Comercialización de energía: zapatero, a tus zapatos
Opinión
04 Oct 2024. Actualizado a las 05:00 h.
La Xunta anuncia la creación de una comercializadora pública gallega de energía. No es la primera —ni será la última— Administración pública que emprende una iniciativa similar. Que tenga éxito ya es más difícil. Y lo es porque la ley impide que las Administraciones públicas intervengan en un mercado libre sin respetar las normas de libre competencia. Es políticamente tentador, pero no es posible destinar recursos públicos a abaratar el recibo de la luz de algunos consumidores, por muy loable que la iniciativa nos parezca a tenor de su situación de vulnerabilidad o de la afección social o medioambiental que les causan las instalaciones de generación próximas a su domicilio.
Es cierto que la Constitución española reconoce expresamente la iniciativa pública en la actividad económica, pero no lo es menos que el derecho europeo —no es, pues, un capricho español— limita esta a su actuación como cualquier otra empresa, esto es, sometida a los principios de libre mercado y competencia. No es posible, por tanto, que los vecinos de las infraestructuras de generación de energía eléctrica, por comprar la luz a través de una empresa con participación pública, se beneficien de descuentos del 50 % respecto del precio medio del mercado, como se nos anuncia.
El mercado eléctrico, además, es muy complejo y requiere de personal muy especializado que solo un mínimo volumen crítico de energía permite rentabilizar. Alcanzar este volumen con áreas muy restringidas de territorio y población lo hace aún más difícil.
Para vender energía, antes hay que comprarla. Los vendedores son, en su inmensa mayoría, centrales de producción operadas por empresas privadas y sometidas igualmente a los principios de mercado. Así que no cabe comprar más barato por ser administración pública, por mucho que la energía piense destinarse a los vecinos de las inmediaciones de la instalación.
Pero es que, además, hay que poner y mantener importantes garantías económicas en los mercados, gestionar las compras y ventas de energía en tiempo real (la electricidad no se almacena, lo que la hace muy peculiar), contratar con las empresas que operan las redes eléctricas, tener capacidad de facturar a los clientes finales, atender sus incidencias y reclamaciones… El mercado cuenta actualmente con centenares de empresas que tratan de hacer todo ello con la mayor eficiencia posible y, además, obtener un beneficio que, en promedio, no supera el 5 % de la facturación. No parece razonable pensar que una empresa pública vaya a revolucionar el mercado y conseguir abaratar sustancialmente los precios, por muy eficiente que pudiera resultar.
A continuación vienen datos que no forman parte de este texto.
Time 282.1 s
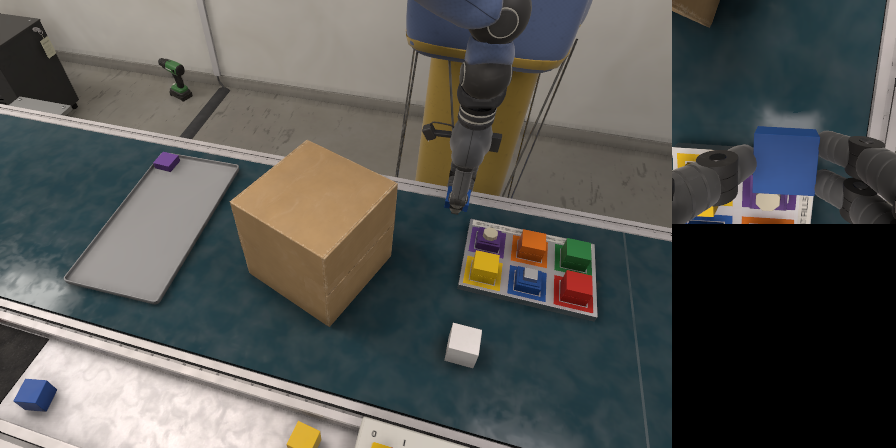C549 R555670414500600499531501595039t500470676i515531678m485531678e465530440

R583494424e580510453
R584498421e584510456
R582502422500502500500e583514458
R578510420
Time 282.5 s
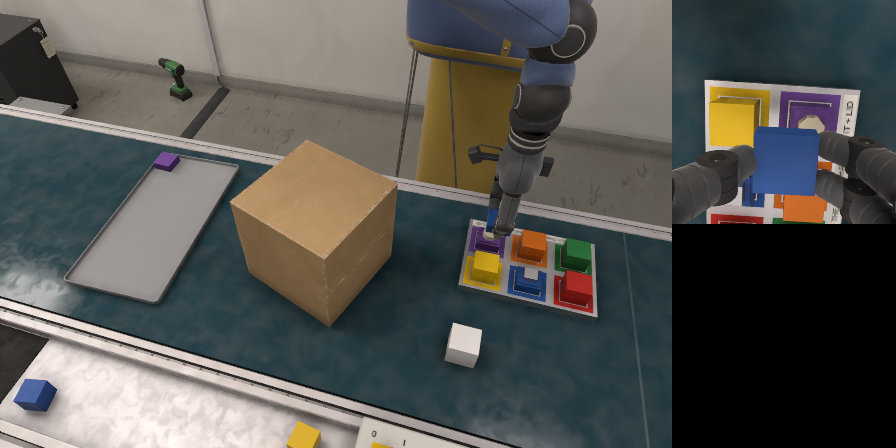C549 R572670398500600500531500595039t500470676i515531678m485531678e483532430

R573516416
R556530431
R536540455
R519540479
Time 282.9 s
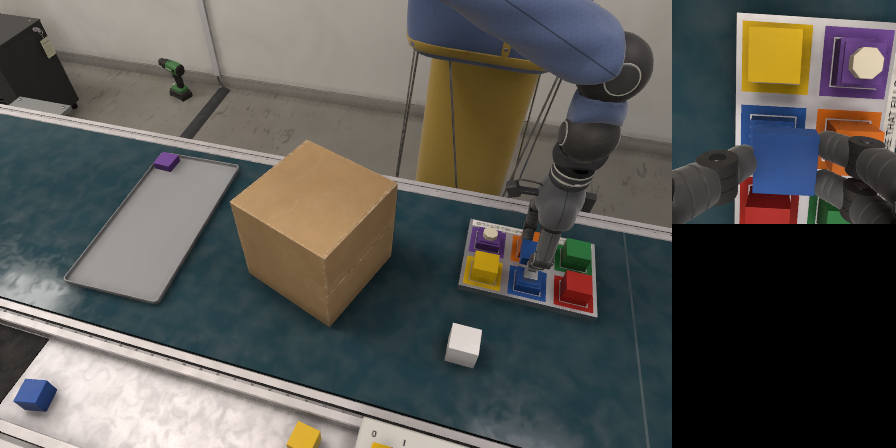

Las administraciones públicas tienen a su disposición muchos mecanismos de compensación y de redistribución de la riqueza que sí son, por el contrario, compatibles con la ley. Dotar de presupuestos a los ayuntamientos para que, a través de sus servicios sociales, contribuyan a pagar los recibos de la luz de los vecinos más vulnerables es uno de los más destacados; como también lo es destinar parte de los impuestos pagados por las empresas productoras de energía a mejorar las carreteras, los medios de transporte, los colegios, los polideportivos y el resto de infraestructuras que contribuyen decisivamente a vertebrar el territorio.